Cost:Till date this project has consumed around US$ 158 million. As the fund is getting short, additional funding of US dollar 15 millions for the project has been requested to the Korean bank about a year ago. Of the total budget of 12.5 billion, at present Rs. 8.6 billion has already been spent.

Quality: Though quality work is in progress, but due to the geographical location of this place, cost for the use of quality products is soaring up.

Procurement: As it is already mentioned that the project being made is in geographically challenging place, lots of expensive materials are being supplied to fulfil the demand of the project.

Risk: Risk is one of the most emerging situations of this place, and to solve them is even more complicated. Risk is generally due to local people residing in this place.

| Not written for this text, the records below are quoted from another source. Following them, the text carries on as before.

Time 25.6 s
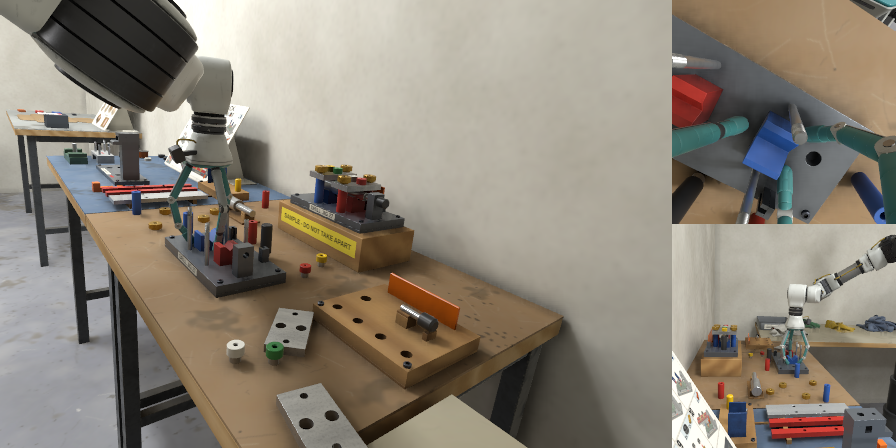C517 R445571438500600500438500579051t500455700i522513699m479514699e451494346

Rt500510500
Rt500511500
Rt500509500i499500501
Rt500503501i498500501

3. Project implementation or execution

Although Chameliya Hydropower project is a new concept with the aid to provide equality in the development process of different regions, the project has faced severe financial, political, technical and geological hiccups in its six years of construction period struggling to overcome its difficulties. As there is an idioms ” All’s well that ends well” but in this case from the beginning phase of 2006, this project faced major technical difficulties like geological constraints which caused to squeeze a length of about 843 meters in the tunnel leading with landslide causing a big hole in the penstock zone.

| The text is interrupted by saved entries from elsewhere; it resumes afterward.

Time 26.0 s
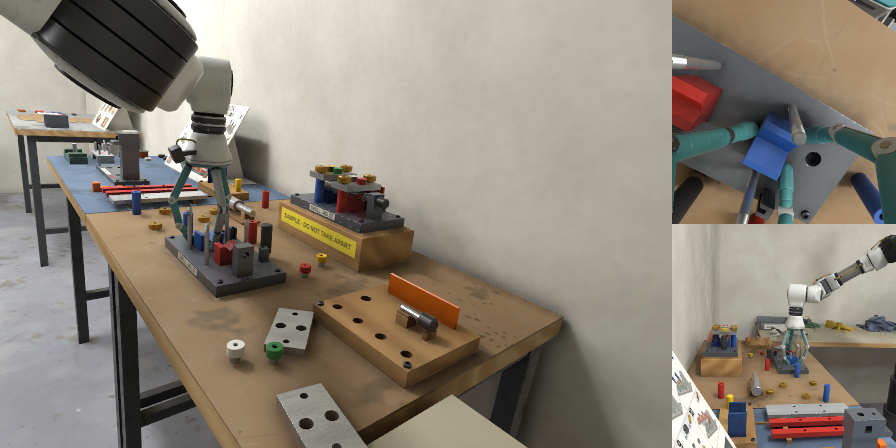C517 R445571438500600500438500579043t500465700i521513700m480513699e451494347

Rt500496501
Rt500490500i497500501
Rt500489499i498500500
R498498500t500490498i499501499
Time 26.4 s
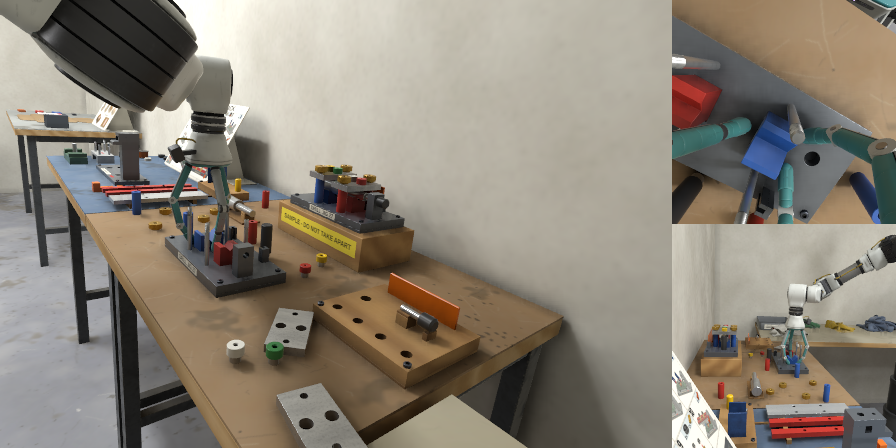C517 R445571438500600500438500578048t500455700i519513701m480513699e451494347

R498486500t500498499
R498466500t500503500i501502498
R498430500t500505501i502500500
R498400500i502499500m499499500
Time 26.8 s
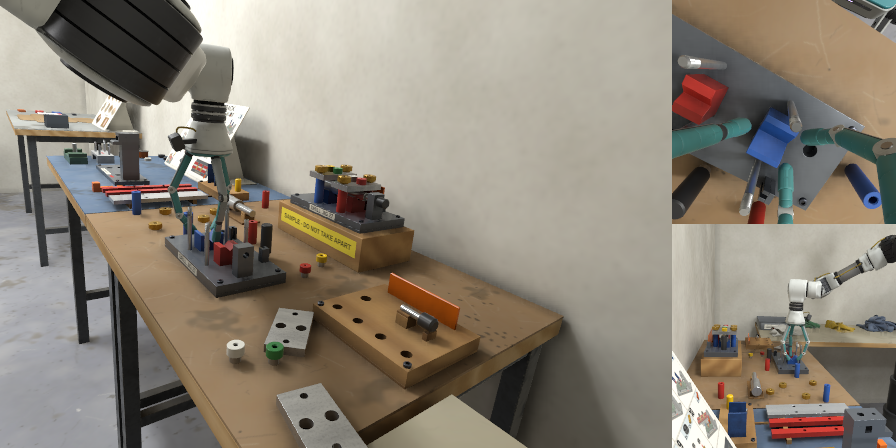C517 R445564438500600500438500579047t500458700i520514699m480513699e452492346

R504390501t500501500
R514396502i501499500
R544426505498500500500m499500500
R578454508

4. Project performance and control

The Korean analysts came up with the report that the civil works preceding the electro-mechanical works had been lacking behind schedule to the contractor’s “low priority, less profitability” attitude. They are blaming Chinese contractor China Gezhouba Water and Power (Group) Company as they are handling the civil works that include building the penstock, tunnel intake, and powerhouse.

5. Project close

This is an ongoing project with the deadline of completion by March 2015.

INTERDEPENDENCE OF SYSTEM

All the systems are interrelated to each other. One system has a definite and distinct impact on the performance of other system. This can be explained as

Conflict is the major case rising in this area. Local people who owned the land of this project been constructed has not been paid a handsome ransom. Due to this, local villagers creates nuisance in this site, in the year 2012, they blaze the drilling machine which worth million dollar and was gifted by the government of Japan. Similarly conflict is also seen between the Nepalese workers and Chinese workers, due to misunderstanding of languages, discrimination in paid salary and difference in the facilities provided to them. Sometimes as the conflict cliffs to the height, work in the site is halted for months. Due to this, it completely affects the budget as well as completion time of the project.

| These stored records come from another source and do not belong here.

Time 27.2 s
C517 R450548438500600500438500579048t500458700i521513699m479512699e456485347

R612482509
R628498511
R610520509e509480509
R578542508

Sequential and reciprocal interfacing is very essential in this place where lots of conflicts and misunderstanding occurs as it hampers the project and reputation of the nation as well. As interfacing also involves physical interference, equipment incompatibility, or schedule inconsistencies, it will be a helpful tool to solve the disputes between different contractors working in this place. Chinese contractors responsible for construction can maintain smooth relationship with Nepali contractors through communication and with flow of controlled information. The main objective of the interface management system is tracking these interfaces to ensure the design, engineering, procurement; fabrication and construction are performed in balanced form and with minimum risks

Procurements are managed by the Chinese construction company, but the budget is allocated by the Nepal Electricity Authority (NEA). As the geographical location of Darchula district is not a perfect match to build a hydro power plant, all the goods and materials used are of super quality. As a result, budget has soared to sky. Due to this situation, NEA is running out of stocked budget and is seeking help from government of Nepal as well as bank of South Korea to help this project with the appropriate budget. Likewise due to the best quality materials used, experts are recruited which will definitely cost the project but seeing the shining face, this project is to be finished with solid infrastructure.

COORDINATION

The application of knowledge, processes, skills, tools and techniques to a broad range of activities in order to meet the requirements of a particular project is very important.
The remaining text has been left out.